Create a Chat session for multi-turn conversations.

Returns a Chat object that stores conversation history and allows generation with append() support.

Streaming Behavior

Chat instances default to streaming (stream=True) when called via chat(prompt) or chat()(prompt). This returns StreamingResponse with tokens arriving incrementally, providing immediate feedback and matching industry standard for chat interfaces.

To disable streaming and get complete Response after generation finishes, pass stream=False:

>>> chat = client.chat()
>>> response = chat("Hello!", stream=False)  # Response (non-streaming)
>>> print(response.text)  # Immediately available

For streaming (default):

>>> for token in chat("Hello!"):  # StreamingResponse
...     print(token, end="", flush=True)
Parameters
system

System prompt.

messages

Initial message history (for restoring sessions).

model

Default model for this chat (not yet supported).

config

Default generation config for this chat. Profile persistence (if configured on Client) is also applied.

session_id

Optional session identifier for this chat.

parent_session_id

Optional parent session identifier for forks.

marker

Session marker for storage backends (default: "" = normal/unmarked).

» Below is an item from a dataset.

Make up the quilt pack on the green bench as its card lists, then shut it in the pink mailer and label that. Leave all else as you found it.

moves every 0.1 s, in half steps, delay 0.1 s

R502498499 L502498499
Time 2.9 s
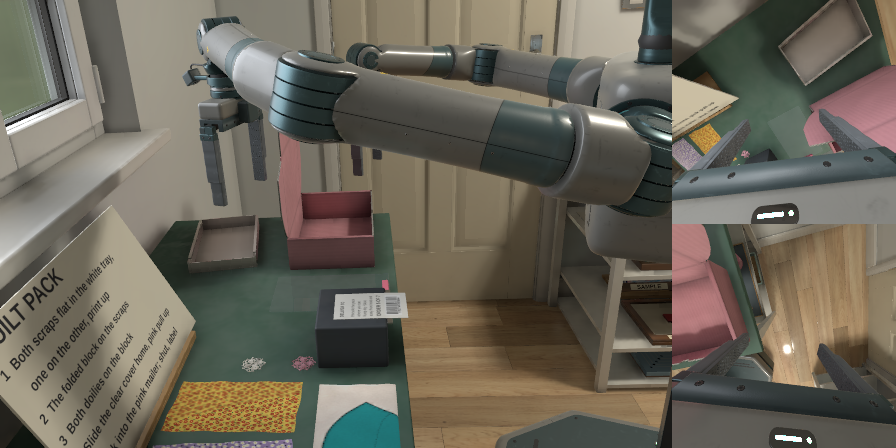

Values: "pinned", "archived", "deleted", or "" (normal).

metadata

Optional session metadata dict.

chat_template

Custom chat template (None uses model default, use explicit None for raw completion without template formatting).

offline

If True, disallow network access when resolving model URIs.

Returns

Chat object for multi-turn interaction.

Raises
StateError

If the client has been closed.

NotImplementedError

If messages parameter is provided (not yet supported).

Example
>>> chat = client.chat(system="You are a pirate.")
>>> response = chat("Hello!")
>>> response = response.append("Tell me about your ship")
>>> print(chat.items)  # Full history

def close(self)None

Close client and release resources.

Closes all model connections. After calling close(), the client cannot be used for generation. Safe to call multiple times.

def embed(
    self,
    text: str,
    model: str | None = None,
    pooling: str = 'last',
    normalize: bool = True
)list[float]

Extract embedding from text.

Runs the full transformer forward pass and returns pooled hidden states as a dense vector embedding. Useful for semantic search, RAG, and document similarity.

Parameters
text

Input text to embed.

model

Model to use (overrides default_model).

pooling
  • Pooling strategy:
  • "last" (default): Last token's hidden state (best for decoder models)
  • "mean": Average of all token hidden states
  • "first": First token (CLS token for BERT-style models)
normalize

Whether to L2-normalize the output embedding. Default True.

Returns

List of floats representing the embedding vector. Length equals the model's hidden dimension (d_model).

Raises
StateError

If the client has been closed.

ValidationError

If pooling strategy is invalid.

GenerationError

If embedding extraction fails.

Example
>>> client = Client("Qwen/Qwen3-0.6B")
>>> embedding = client.embed("Hello, world!")
>>> len(embedding)  # d_model (e.g., 1024)
Example - Semantic similarity
>>> emb1 = client.embed("The cat sat on the mat")
>>> emb2 = client.embed("A feline rested on the rug")
>>> similarity = sum(a*b for a, b in zip(emb1, emb2))  # cosine sim (if normalized)

def embed_batch(
    self,
    texts: list[str],
    model: str | None = None,
    pooling: str = 'last',
    normalize: bool = True
)list[list[float]]

Extract embeddings from multiple texts.

Parameters
texts

List of input texts to embed.

model

Model to use (overrides default_model).

pooling

Pooling strategy ("last", "mean", "first").

normalize

Whether to L2-normalize the output embeddings.

Returns

List of embedding vectors, one per input text.

Raises
StateError

If the client has been closed.

Example
>>> embeddings = client.embed_batch([
...     "First document",
...     "Second document",
... ])

def embedding_dim(self, model: str | None = None)int

Get the embedding dimension for a model.

Parameters
model

Model to query, or None for default.

Returns

The embedding dimension (d_model).

Raises
StateError

If the client has been closed.

def raw_complete(
    self,
    prompt: str,
    system: str | None = None,
    model: str | None = None,
    config: GenerationConfig | None = None,
    completion_opts: CompletionOptions | None = None,
    kwargs: Any
)Response

Raw completion without chat templates.

Sends prompt directly to model without formatting. This is a technical use case for prompt engineering and advanced control. Most users should use client.chat().send() with chat templates instead.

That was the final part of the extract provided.